While other programs cater to traditional students straight out of high school, the CCOG law will include language designed to encourage adult learners to come back and complete their degrees at county colleges.

New Jersey’s law will also cover both part-time and full-time students as long as they’re taking six or more credits. As a result, more than 55 percent of all students who receive CCOG are working adults, according to state figures.

Third, New Jersey’s program covers not only tuition but also most student fees, including technology fees, facility fees, student activity fees and lab fees. It also covers every area of study — it’s not restricted to certain types of classes or certain occupations or training programs.

David Socolow, executive director of the New Jersey Higher Education Student Assistance Authority, said part of the program’s success is its name and promise.

Socolow, who co-built the CCOG program with Smith Ellis, said that when a promise is made to low-income students that they can attend community college tuition-free, they are more likely to apply for financial aid through the FAFSA.

Without that guarantee, students and families are often deterred by the sticker price on colleges’ websites which, at $7,000 a year on average for New Jersey‘s county colleges, can be a barrier many students cannot overcome.

With the promise that as long as their income is less than $65,000 they can attend for free, more students apply for financial aid and many of those find that their needs are met by federal money or by other state grants or scholarships. In that way, the promise and the publicity of CCOG gets more students enrolled without the program necessarily funding it.

Though it’s since received near-universal approval in New Jersey, CCOG was a political challenge for Smith Ellis and Murphy to sell.

Even though New Jersey is a Democratic stronghold — with majorities in both Legislative houses and the governor’s office — Smith Ellis said there was a time she thought the idea was dead on arrival.

“I wasn’t sure we would get legislative buy-in,” she said.

Senate President Steve Sweeney and several other prominent Democratic lawmakers were opposed to the idea when it was first put before them.

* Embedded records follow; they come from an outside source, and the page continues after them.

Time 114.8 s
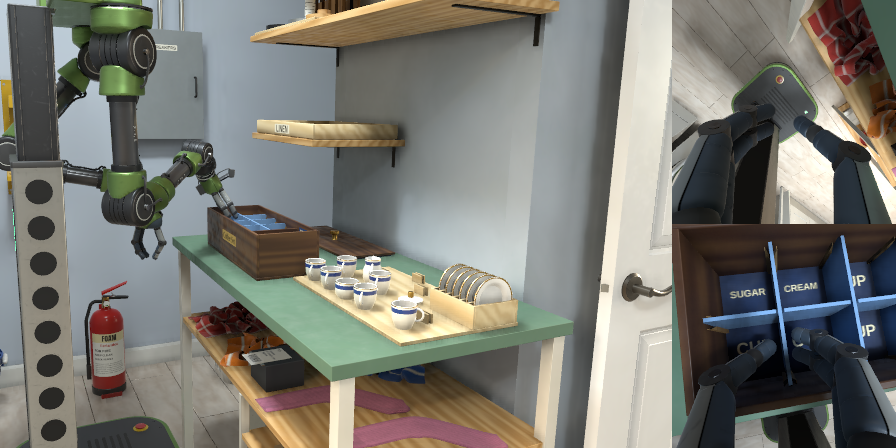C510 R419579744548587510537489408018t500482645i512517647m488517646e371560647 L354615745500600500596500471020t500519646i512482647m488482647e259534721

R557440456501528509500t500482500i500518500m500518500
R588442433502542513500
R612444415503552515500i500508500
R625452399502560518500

Lawmakers thought that with all of the other scholarship and aid programs the state was running, students could already largely attend community college tuition-free without establishing an entirely new program.

What’s more, New Jersey has struggled with a remediation problem. Many county college students — especially those from low-income households — have found themselves stuck in high-school level courses and have had trouble matriculating.

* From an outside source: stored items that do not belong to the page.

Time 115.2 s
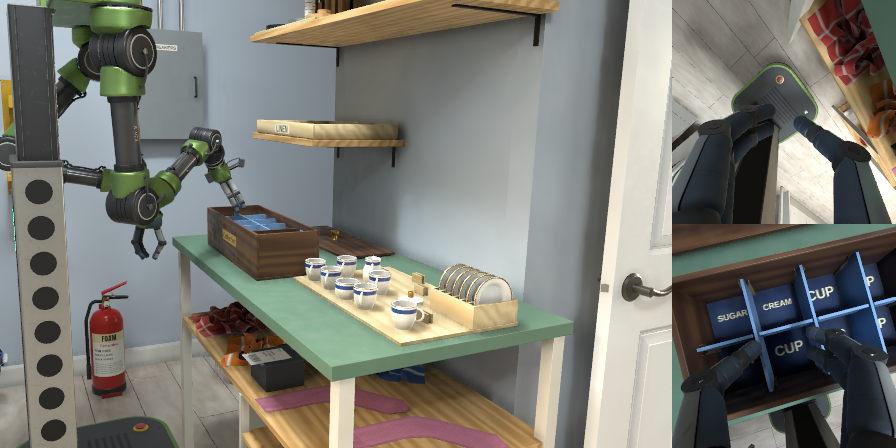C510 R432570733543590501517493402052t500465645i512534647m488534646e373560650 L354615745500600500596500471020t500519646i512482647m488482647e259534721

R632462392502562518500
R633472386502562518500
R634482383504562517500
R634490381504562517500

After the pilot was rolled out in the spring, with belated fanfare and short-term notification for students, CCOG only spent a small portion of the initial $25 million it was allocated.

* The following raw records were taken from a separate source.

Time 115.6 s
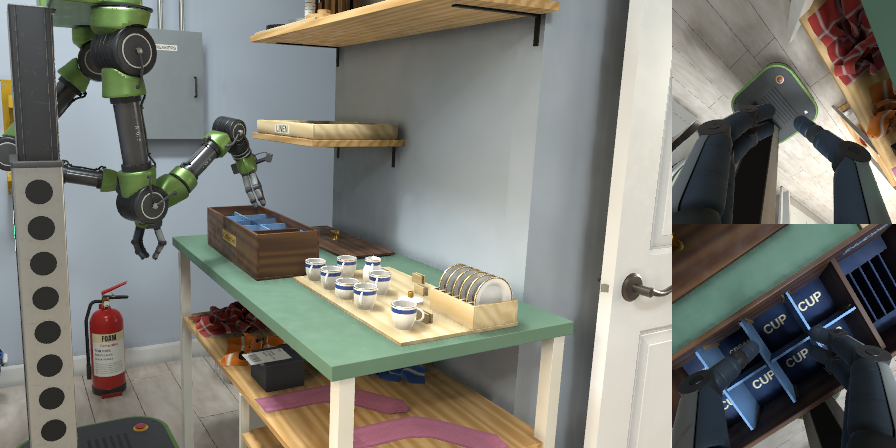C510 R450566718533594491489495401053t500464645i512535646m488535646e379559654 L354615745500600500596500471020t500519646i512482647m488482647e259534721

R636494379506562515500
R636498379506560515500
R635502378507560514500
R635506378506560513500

Lawmakers were still not convinced.

Over time, the program has gained momentum and earned lawmakers’ confidence necessary to pass a bill that would make the program a permanent fixture in state law. County college presidents have celebrated it as well.

Socolow and Smith Ellis said they hope the federal government will look at what the states are doing and bolster these programs not just through additional tuition money but with wraparound support services to help retain students and cover extraneous costs like books and childcare.

Murphy says this is just the beginning. He’s proposed an ambitious partner program called the Garden State Guarantee that would allow low-income students to attend their first two years at four-year public colleges and universities tuition free.

Brian Bridges, New Jersey’s newly confirmed secretary of higher education, will be leading the state forward into what he says will be a new era of progressive college affordability policy in the state.

Bridges, a former executive at the United Negro College Fund, said the chance to lead CCOG and the Garden State Guarantee is what drew him to New Jersey from Washington.

“What we’re doing here in New Jersey is a demonstration of how you can serve those who are most underserved with your policies,” Bridges said in an interview. “Good ideas are often implemented through struggle. ... Those kinds of policies become transformative in a way that years later people forget the fight that was necessary to implement it.”